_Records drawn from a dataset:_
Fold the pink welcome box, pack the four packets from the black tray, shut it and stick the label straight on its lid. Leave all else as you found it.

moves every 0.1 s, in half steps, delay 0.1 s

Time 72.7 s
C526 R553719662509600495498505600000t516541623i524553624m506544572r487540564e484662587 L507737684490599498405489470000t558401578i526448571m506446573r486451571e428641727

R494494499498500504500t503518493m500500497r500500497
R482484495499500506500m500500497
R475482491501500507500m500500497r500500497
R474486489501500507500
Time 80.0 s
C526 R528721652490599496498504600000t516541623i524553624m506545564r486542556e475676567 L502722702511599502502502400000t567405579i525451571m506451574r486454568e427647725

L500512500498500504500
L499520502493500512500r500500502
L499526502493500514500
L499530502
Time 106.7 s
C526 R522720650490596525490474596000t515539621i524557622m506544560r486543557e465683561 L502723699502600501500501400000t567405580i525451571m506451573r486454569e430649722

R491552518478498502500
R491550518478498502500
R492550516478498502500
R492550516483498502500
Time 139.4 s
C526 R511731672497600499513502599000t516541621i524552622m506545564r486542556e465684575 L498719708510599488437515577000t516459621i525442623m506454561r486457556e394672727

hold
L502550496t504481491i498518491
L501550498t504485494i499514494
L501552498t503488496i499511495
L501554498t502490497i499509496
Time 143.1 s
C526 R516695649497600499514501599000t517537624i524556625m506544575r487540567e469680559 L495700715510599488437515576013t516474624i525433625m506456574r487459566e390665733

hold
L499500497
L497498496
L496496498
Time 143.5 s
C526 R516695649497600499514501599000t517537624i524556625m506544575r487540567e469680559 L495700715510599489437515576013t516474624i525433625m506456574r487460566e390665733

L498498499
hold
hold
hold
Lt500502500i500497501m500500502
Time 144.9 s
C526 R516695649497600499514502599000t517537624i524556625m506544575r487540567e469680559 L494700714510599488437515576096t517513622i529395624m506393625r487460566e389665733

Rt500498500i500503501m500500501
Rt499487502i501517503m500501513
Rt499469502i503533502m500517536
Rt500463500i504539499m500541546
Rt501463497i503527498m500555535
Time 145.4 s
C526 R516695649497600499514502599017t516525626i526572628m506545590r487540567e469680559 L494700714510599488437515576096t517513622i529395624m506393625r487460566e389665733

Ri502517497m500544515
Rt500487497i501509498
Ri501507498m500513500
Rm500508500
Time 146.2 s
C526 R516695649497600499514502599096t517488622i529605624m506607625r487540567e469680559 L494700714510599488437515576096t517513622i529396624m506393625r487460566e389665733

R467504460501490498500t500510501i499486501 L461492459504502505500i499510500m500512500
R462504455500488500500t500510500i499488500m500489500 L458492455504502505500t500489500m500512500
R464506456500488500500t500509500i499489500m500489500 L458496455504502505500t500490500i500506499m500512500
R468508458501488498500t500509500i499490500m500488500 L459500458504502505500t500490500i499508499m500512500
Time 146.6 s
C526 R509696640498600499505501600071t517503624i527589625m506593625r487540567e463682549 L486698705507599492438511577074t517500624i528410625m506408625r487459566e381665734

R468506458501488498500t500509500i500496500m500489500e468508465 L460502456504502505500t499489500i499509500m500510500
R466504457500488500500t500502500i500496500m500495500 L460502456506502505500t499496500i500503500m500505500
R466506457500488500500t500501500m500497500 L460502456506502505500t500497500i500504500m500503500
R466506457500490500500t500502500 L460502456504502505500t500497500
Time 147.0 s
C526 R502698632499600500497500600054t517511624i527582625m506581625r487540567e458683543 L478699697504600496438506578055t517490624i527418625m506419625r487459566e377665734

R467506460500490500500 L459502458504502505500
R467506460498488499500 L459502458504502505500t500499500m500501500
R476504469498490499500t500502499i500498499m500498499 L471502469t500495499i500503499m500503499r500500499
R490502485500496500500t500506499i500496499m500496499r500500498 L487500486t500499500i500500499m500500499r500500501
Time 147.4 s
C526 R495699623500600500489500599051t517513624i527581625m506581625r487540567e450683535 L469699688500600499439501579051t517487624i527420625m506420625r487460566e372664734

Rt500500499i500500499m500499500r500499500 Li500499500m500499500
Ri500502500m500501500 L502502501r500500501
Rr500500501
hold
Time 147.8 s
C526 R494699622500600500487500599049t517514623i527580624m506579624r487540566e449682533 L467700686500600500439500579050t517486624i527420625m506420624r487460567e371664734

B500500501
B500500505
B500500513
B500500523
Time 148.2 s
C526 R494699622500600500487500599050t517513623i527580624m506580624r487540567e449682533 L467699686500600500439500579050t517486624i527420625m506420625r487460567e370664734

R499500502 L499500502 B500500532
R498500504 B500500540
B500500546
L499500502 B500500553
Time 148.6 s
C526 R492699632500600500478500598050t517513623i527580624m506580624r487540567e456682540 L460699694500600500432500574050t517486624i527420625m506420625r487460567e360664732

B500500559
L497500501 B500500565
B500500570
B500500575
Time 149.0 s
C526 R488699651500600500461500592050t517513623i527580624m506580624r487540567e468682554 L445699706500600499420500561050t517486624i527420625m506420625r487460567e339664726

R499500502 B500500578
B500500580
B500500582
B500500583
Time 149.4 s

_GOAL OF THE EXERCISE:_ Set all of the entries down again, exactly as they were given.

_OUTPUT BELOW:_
Fold the pink welcome box, pack the four packets from the black tray, shut it and stick the label straight on its lid. Leave all else as you found it.

moves every 0.1 s, in half steps, delay 0.1 s

Time 72.7 s
C526 R553719662509600495498505600000t516541623i524553624m506544572r487540564e484662587 L507737684490599498405489470000t558401578i526448571m506446573r486451571e428641727

R494494499498500504500t503518493m500500497r500500497
R482484495499500506500m500500497
R475482491501500507500m500500497r500500497
R474486489501500507500
Time 80.0 s
C526 R528721652490599496498504600000t516541623i524553624m506545564r486542556e475676567 L502722702511599502502502400000t567405579i525451571m506451574r486454568e427647725

L500512500498500504500
L499520502493500512500r500500502
L499526502493500514500
L499530502
Time 106.7 s
C526 R522720650490596525490474596000t515539621i524557622m506544560r486543557e465683561 L502723699502600501500501400000t567405580i525451571m506451573r486454569e430649722

R491552518478498502500
R491550518478498502500
R492550516478498502500
R492550516483498502500
Time 139.4 s
C526 R511731672497600499513502599000t516541621i524552622m506545564r486542556e465684575 L498719708510599488437515577000t516459621i525442623m506454561r486457556e394672727

hold
L502550496t504481491i498518491
L501550498t504485494i499514494
L501552498t503488496i499511495
L501554498t502490497i499509496
Time 143.1 s
C526 R516695649497600499514501599000t517537624i524556625m506544575r487540567e469680559 L495700715510599488437515576013t516474624i525433625m506456574r487459566e390665733

hold
L499500497
L497498496
L496496498
Time 143.5 s
C526 R516695649497600499514501599000t517537624i524556625m506544575r487540567e469680559 L495700715510599489437515576013t516474624i525433625m506456574r487460566e390665733

L498498499
hold
hold
hold
Lt500502500i500497501m500500502
Time 144.9 s
C526 R516695649497600499514502599000t517537624i524556625m506544575r487540567e469680559 L494700714510599488437515576096t517513622i529395624m506393625r487460566e389665733

Rt500498500i500503501m500500501
Rt499487502i501517503m500501513
Rt499469502i503533502m500517536
Rt500463500i504539499m500541546
Rt501463497i503527498m500555535
Time 145.4 s
C526 R516695649497600499514502599017t516525626i526572628m506545590r487540567e469680559 L494700714510599488437515576096t517513622i529395624m506393625r487460566e389665733

Ri502517497m500544515
Rt500487497i501509498
Ri501507498m500513500
Rm500508500
Time 146.2 s
C526 R516695649497600499514502599096t517488622i529605624m506607625r487540567e469680559 L494700714510599488437515576096t517513622i529396624m506393625r487460566e389665733

R467504460501490498500t500510501i499486501 L461492459504502505500i499510500m500512500
R462504455500488500500t500510500i499488500m500489500 L458492455504502505500t500489500m500512500
R464506456500488500500t500509500i499489500m500489500 L458496455504502505500t500490500i500506499m500512500
R468508458501488498500t500509500i499490500m500488500 L459500458504502505500t500490500i499508499m500512500
Time 146.6 s
C526 R509696640498600499505501600071t517503624i527589625m506593625r487540567e463682549 L486698705507599492438511577074t517500624i528410625m506408625r487459566e381665734

R468506458501488498500t500509500i500496500m500489500e468508465 L460502456504502505500t499489500i499509500m500510500
R466504457500488500500t500502500i500496500m500495500 L460502456506502505500t499496500i500503500m500505500
R466506457500488500500t500501500m500497500 L460502456506502505500t500497500i500504500m500503500
R466506457500490500500t500502500 L460502456504502505500t500497500
Time 147.0 s
C526 R502698632499600500497500600054t517511624i527582625m506581625r487540567e458683543 L478699697504600496438506578055t517490624i527418625m506419625r487459566e377665734

R467506460500490500500 L459502458504502505500
R467506460498488499500 L459502458504502505500t500499500m500501500
R476504469498490499500t500502499i500498499m500498499 L471502469t500495499i500503499m500503499r500500499
R490502485500496500500t500506499i500496499m500496499r500500498 L487500486t500499500i500500499m500500499r500500501
Time 147.4 s
C526 R495699623500600500489500599051t517513624i527581625m506581625r487540567e450683535 L469699688500600499439501579051t517487624i527420625m506420625r487460566e372664734

Rt500500499i500500499m500499500r500499500 Li500499500m500499500
Ri500502500m500501500 L502502501r500500501
Rr500500501
hold
Time 147.8 s
C526 R494699622500600500487500599049t517514623i527580624m506579624r487540566e449682533 L467700686500600500439500579050t517486624i527420625m506420624r487460567e371664734

B500500501
B500500505
B500500513
B500500523
Time 148.2 s
C526 R494699622500600500487500599050t517513623i527580624m506580624r487540567e449682533 L467699686500600500439500579050t517486624i527420625m506420625r487460567e370664734

R499500502 L499500502 B500500532
R498500504 B500500540
B500500546
L499500502 B500500553
Time 148.6 s
C526 R492699632500600500478500598050t517513623i527580624m506580624r487540567e456682540 L460699694500600500432500574050t517486624i527420625m506420625r487460567e360664732

B500500559
L497500501 B500500565
B500500570
B500500575
Time 149.0 s
C526 R488699651500600500461500592050t517513623i527580624m506580624r487540567e468682554 L445699706500600499420500561050t517486624i527420625m506420625r487460567e339664726

R499500502 B500500578
B500500580
B500500582
B500500583
Time 149.4 s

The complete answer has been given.